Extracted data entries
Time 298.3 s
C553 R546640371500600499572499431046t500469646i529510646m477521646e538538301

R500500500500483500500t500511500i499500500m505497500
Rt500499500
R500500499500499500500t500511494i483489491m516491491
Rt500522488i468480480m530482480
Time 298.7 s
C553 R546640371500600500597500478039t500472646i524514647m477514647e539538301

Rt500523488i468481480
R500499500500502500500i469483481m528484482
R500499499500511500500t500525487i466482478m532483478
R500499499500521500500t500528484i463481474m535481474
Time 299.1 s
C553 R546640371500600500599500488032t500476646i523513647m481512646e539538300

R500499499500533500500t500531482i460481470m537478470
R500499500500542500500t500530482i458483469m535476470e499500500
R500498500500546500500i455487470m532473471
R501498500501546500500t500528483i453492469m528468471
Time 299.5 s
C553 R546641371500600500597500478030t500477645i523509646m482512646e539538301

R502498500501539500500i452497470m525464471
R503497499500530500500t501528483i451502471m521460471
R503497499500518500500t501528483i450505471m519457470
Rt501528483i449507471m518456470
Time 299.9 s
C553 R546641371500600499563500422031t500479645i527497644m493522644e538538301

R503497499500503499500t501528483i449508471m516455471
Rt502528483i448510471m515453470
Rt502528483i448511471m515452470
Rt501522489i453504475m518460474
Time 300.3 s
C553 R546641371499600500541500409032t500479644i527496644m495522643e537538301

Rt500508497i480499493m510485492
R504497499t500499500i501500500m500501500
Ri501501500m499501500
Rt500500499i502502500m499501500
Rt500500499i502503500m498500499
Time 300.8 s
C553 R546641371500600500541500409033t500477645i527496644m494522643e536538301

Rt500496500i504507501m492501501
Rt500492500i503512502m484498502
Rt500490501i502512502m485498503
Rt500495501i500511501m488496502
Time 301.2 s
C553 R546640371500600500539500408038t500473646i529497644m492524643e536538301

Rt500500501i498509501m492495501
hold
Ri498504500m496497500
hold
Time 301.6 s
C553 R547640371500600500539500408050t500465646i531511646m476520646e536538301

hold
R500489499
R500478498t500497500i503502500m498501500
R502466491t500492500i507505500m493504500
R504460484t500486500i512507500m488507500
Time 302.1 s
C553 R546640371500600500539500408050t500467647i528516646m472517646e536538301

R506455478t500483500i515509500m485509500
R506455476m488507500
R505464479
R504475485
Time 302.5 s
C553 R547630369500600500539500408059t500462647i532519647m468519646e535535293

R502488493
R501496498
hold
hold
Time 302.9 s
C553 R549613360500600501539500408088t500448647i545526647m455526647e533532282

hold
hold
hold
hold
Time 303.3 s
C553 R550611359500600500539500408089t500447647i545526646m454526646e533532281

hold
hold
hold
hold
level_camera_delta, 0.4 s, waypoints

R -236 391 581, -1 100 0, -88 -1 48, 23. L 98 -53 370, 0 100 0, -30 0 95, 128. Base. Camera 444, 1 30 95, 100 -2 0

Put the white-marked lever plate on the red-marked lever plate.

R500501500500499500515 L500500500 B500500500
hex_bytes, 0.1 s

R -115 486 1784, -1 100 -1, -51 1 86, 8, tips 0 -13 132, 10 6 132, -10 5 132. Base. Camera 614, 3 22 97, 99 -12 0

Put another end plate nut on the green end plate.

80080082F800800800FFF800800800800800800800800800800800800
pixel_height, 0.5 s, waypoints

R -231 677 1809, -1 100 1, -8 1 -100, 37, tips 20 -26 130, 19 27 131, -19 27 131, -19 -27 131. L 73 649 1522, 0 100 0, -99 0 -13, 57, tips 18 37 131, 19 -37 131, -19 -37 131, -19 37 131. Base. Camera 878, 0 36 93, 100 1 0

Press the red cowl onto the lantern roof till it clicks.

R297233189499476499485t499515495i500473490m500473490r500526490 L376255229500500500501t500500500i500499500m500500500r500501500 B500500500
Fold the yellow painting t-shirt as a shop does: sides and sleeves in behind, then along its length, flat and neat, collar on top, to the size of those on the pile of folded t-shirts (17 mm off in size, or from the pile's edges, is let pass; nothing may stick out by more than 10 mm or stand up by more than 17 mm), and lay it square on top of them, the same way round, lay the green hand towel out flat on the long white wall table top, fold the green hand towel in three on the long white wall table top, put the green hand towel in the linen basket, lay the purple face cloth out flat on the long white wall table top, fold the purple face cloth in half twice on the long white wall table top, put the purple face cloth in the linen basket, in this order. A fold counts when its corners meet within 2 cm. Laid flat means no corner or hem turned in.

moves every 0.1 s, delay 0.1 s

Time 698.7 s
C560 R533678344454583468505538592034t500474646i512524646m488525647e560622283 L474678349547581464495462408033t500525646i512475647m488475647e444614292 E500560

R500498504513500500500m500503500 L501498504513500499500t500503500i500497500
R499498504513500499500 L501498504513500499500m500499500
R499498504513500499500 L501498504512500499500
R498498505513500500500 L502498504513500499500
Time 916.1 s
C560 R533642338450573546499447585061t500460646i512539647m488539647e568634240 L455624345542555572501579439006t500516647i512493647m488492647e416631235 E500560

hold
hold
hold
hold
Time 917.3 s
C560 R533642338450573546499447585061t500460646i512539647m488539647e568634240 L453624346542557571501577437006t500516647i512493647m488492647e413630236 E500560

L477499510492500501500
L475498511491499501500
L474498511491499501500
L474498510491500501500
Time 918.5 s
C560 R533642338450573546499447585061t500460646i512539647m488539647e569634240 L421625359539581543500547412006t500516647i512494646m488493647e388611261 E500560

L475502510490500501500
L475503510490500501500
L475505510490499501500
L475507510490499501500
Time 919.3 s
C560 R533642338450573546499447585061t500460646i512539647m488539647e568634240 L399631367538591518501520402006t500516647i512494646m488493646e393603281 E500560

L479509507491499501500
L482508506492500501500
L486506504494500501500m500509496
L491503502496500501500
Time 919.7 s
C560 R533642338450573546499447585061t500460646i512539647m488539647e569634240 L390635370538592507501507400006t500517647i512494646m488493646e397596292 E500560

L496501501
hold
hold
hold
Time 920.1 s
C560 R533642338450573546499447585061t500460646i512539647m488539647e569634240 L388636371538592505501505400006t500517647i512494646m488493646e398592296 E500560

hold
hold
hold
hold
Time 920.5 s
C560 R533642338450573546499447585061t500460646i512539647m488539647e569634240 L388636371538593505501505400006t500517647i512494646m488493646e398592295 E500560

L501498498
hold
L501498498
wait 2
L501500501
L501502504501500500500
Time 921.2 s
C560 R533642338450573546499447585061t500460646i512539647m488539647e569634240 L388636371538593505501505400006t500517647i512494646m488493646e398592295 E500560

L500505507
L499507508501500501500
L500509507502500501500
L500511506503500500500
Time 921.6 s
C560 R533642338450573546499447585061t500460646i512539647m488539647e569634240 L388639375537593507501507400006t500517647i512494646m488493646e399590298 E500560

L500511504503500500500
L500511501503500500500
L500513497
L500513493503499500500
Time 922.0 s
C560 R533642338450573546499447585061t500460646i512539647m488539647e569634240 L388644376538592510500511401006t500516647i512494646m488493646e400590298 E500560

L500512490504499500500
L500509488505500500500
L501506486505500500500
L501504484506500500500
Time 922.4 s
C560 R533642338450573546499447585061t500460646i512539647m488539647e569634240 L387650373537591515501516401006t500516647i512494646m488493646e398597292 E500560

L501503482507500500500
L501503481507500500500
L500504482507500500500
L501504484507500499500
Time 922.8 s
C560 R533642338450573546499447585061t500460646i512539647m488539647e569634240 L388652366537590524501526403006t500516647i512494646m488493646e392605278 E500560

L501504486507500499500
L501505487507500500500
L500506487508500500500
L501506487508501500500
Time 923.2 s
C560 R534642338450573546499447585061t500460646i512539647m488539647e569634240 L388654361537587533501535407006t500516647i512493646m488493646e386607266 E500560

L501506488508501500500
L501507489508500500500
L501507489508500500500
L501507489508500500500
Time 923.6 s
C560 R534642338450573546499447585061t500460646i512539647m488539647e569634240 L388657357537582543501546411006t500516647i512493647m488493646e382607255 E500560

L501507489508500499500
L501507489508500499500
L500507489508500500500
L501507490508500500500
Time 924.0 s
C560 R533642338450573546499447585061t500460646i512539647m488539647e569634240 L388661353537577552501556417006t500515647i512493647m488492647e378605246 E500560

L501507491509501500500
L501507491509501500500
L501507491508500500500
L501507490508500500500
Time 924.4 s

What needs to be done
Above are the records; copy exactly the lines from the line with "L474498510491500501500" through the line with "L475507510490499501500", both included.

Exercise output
L474498510491500501500
Time 918.5 s
C560 R533642338450573546499447585061t500460646i512539647m488539647e569634240 L421625359539581543500547412006t500516647i512494646m488493647e388611261 E500560

L475502510490500501500
L475503510490500501500
L475505510490499501500
L475507510490499501500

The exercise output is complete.